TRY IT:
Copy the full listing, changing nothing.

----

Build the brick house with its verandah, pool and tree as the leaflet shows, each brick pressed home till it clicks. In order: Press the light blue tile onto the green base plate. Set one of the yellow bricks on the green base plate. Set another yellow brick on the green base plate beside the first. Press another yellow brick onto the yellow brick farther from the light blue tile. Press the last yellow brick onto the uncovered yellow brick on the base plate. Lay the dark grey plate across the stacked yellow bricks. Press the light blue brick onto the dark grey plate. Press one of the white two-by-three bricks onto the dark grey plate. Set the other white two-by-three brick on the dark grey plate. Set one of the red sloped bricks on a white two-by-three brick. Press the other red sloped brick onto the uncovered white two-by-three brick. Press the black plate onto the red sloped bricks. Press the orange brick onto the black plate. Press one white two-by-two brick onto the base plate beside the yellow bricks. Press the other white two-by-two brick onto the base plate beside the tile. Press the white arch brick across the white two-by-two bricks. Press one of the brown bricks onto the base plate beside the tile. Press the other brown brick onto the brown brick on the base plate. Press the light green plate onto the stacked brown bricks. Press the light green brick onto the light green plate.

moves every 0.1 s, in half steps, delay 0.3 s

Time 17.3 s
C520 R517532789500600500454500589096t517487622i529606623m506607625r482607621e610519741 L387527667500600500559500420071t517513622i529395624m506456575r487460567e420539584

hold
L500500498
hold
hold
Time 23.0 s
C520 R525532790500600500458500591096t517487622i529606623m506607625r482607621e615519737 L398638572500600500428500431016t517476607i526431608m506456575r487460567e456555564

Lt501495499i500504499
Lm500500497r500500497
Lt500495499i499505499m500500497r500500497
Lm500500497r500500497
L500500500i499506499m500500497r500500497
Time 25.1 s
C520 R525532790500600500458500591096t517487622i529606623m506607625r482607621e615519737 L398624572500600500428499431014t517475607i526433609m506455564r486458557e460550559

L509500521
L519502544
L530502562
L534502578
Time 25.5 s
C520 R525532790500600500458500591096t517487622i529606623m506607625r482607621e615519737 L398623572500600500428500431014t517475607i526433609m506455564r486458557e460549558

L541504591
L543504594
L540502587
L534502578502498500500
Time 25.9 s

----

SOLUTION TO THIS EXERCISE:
Build the brick house with its verandah, pool and tree as the leaflet shows, each brick pressed home till it clicks. In order: Press the light blue tile onto the green base plate. Set one of the yellow bricks on the green base plate. Set another yellow brick on the green base plate beside the first. Press another yellow brick onto the yellow brick farther from the light blue tile. Press the last yellow brick onto the uncovered yellow brick on the base plate. Lay the dark grey plate across the stacked yellow bricks. Press the light blue brick onto the dark grey plate. Press one of the white two-by-three bricks onto the dark grey plate. Set the other white two-by-three brick on the dark grey plate. Set one of the red sloped bricks on a white two-by-three brick. Press the other red sloped brick onto the uncovered white two-by-three brick. Press the black plate onto the red sloped bricks. Press the orange brick onto the black plate. Press one white two-by-two brick onto the base plate beside the yellow bricks. Press the other white two-by-two brick onto the base plate beside the tile. Press the white arch brick across the white two-by-two bricks. Press one of the brown bricks onto the base plate beside the tile. Press the other brown brick onto the brown brick on the base plate. Press the light green plate onto the stacked brown bricks. Press the light green brick onto the light green plate.

moves every 0.1 s, in half steps, delay 0.3 s

Time 17.3 s
C520 R517532789500600500454500589096t517487622i529606623m506607625r482607621e610519741 L387527667500600500559500420071t517513622i529395624m506456575r487460567e420539584

hold
L500500498
hold
hold
Time 23.0 s
C520 R525532790500600500458500591096t517487622i529606623m506607625r482607621e615519737 L398638572500600500428500431016t517476607i526431608m506456575r487460567e456555564

Lt501495499i500504499
Lm500500497r500500497
Lt500495499i499505499m500500497r500500497
Lm500500497r500500497
L500500500i499506499m500500497r500500497
Time 25.1 s
C520 R525532790500600500458500591096t517487622i529606623m506607625r482607621e615519737 L398624572500600500428499431014t517475607i526433609m506455564r486458557e460550559

L509500521
L519502544
L530502562
L534502578
Time 25.5 s
C520 R525532790500600500458500591096t517487622i529606623m506607625r482607621e615519737 L398623572500600500428500431014t517475607i526433609m506455564r486458557e460549558

L541504591
L543504594
L540502587
L534502578502498500500
Time 25.9 s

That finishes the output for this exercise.